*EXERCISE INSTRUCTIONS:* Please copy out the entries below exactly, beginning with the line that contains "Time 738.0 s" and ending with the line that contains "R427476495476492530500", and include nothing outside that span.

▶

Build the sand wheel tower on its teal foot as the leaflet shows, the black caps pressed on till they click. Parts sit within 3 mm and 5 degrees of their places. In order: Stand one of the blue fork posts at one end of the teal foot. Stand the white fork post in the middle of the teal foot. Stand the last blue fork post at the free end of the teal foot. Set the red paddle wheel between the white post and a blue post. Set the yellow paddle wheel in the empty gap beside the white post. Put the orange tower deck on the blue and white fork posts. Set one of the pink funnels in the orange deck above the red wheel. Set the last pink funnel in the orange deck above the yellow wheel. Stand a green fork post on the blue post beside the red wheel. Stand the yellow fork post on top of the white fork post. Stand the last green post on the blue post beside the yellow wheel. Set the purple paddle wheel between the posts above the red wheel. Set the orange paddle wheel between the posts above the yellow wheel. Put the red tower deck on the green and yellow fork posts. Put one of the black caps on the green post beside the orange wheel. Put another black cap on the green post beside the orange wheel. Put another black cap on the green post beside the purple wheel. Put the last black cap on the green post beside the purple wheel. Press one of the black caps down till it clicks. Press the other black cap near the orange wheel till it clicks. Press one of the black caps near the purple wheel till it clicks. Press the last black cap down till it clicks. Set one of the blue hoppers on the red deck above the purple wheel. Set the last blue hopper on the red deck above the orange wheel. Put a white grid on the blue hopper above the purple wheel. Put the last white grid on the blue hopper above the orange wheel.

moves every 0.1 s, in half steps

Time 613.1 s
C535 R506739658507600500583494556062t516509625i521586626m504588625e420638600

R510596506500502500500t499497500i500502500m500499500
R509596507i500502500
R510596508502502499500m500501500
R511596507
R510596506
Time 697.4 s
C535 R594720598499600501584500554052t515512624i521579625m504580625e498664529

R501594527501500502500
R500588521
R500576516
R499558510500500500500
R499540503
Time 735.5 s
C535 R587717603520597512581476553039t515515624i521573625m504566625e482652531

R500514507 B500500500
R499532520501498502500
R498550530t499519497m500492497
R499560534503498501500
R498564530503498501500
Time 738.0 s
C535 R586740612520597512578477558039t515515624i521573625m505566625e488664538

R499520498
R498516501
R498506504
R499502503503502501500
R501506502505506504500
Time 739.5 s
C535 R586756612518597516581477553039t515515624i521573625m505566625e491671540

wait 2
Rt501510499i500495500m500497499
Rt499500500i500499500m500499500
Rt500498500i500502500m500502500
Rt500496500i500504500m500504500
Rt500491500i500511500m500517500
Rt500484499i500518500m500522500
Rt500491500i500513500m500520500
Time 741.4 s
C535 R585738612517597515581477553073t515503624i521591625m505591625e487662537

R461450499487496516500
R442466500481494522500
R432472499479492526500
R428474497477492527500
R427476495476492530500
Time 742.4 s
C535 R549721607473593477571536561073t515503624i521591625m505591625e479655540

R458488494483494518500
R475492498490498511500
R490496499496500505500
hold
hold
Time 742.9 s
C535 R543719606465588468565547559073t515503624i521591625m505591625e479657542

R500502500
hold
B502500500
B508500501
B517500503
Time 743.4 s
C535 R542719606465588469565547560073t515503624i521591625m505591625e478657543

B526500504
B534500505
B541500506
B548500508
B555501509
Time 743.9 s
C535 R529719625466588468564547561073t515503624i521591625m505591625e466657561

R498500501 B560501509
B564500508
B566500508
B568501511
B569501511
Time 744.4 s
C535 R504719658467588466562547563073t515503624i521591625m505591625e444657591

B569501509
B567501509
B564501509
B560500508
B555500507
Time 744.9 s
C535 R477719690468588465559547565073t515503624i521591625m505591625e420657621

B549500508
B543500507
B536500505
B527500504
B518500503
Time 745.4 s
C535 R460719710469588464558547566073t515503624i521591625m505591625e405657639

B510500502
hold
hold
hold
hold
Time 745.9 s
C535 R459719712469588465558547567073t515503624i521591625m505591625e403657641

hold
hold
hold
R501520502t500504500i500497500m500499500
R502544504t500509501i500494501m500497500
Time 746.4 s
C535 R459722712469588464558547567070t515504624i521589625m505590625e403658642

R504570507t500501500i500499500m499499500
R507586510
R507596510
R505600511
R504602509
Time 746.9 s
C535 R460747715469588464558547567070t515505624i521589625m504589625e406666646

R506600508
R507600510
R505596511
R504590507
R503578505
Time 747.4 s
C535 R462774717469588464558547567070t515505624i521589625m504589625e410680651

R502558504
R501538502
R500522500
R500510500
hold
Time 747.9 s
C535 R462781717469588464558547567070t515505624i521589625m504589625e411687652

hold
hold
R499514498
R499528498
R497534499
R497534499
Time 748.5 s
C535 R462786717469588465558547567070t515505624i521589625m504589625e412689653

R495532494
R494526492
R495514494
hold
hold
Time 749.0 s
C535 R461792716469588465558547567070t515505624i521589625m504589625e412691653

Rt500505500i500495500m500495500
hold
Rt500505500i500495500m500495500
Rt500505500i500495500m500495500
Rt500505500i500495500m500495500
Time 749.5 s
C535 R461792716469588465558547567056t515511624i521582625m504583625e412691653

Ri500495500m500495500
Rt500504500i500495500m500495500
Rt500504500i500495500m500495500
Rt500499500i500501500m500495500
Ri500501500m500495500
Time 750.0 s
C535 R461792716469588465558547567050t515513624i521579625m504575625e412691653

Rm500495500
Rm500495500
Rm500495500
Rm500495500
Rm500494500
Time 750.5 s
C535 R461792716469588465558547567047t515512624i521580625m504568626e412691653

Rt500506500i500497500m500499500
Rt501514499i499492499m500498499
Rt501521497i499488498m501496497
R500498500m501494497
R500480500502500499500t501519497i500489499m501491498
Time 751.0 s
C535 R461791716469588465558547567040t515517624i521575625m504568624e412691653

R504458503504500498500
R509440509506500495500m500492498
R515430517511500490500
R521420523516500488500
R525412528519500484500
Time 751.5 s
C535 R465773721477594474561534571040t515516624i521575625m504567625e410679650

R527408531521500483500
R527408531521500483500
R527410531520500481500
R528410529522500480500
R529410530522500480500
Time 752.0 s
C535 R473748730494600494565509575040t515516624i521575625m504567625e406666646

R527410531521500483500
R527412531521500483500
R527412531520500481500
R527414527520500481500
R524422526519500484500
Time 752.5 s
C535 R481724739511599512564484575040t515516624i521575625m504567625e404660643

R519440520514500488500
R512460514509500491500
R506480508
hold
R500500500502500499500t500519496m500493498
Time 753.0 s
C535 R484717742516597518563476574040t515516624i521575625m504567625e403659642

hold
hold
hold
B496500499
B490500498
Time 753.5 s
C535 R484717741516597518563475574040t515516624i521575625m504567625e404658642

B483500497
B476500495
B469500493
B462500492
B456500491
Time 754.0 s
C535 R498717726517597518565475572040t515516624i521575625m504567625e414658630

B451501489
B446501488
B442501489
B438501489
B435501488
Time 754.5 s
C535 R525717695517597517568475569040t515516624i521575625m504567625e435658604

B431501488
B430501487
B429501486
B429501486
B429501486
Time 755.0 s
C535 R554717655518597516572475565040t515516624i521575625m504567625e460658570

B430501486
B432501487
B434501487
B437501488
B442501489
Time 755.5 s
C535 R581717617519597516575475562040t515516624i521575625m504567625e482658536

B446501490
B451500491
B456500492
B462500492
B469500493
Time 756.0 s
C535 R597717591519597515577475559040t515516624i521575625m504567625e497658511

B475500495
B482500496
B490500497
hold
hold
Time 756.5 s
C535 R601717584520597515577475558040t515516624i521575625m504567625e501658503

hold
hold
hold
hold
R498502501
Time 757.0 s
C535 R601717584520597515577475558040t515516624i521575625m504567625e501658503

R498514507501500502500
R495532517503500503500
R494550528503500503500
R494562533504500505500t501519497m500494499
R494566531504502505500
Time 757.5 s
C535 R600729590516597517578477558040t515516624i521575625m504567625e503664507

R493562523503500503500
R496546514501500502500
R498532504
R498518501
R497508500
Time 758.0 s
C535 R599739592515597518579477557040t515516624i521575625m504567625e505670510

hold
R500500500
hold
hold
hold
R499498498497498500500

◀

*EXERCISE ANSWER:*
Time 738.0 s
C535 R586740612520597512578477558039t515515624i521573625m505566625e488664538

R499520498
R498516501
R498506504
R499502503503502501500
R501506502505506504500
Time 739.5 s
C535 R586756612518597516581477553039t515515624i521573625m505566625e491671540

wait 2
Rt501510499i500495500m500497499
Rt499500500i500499500m500499500
Rt500498500i500502500m500502500
Rt500496500i500504500m500504500
Rt500491500i500511500m500517500
Rt500484499i500518500m500522500
Rt500491500i500513500m500520500
Time 741.4 s
C535 R585738612517597515581477553073t515503624i521591625m505591625e487662537

R461450499487496516500
R442466500481494522500
R432472499479492526500
R428474497477492527500
R427476495476492530500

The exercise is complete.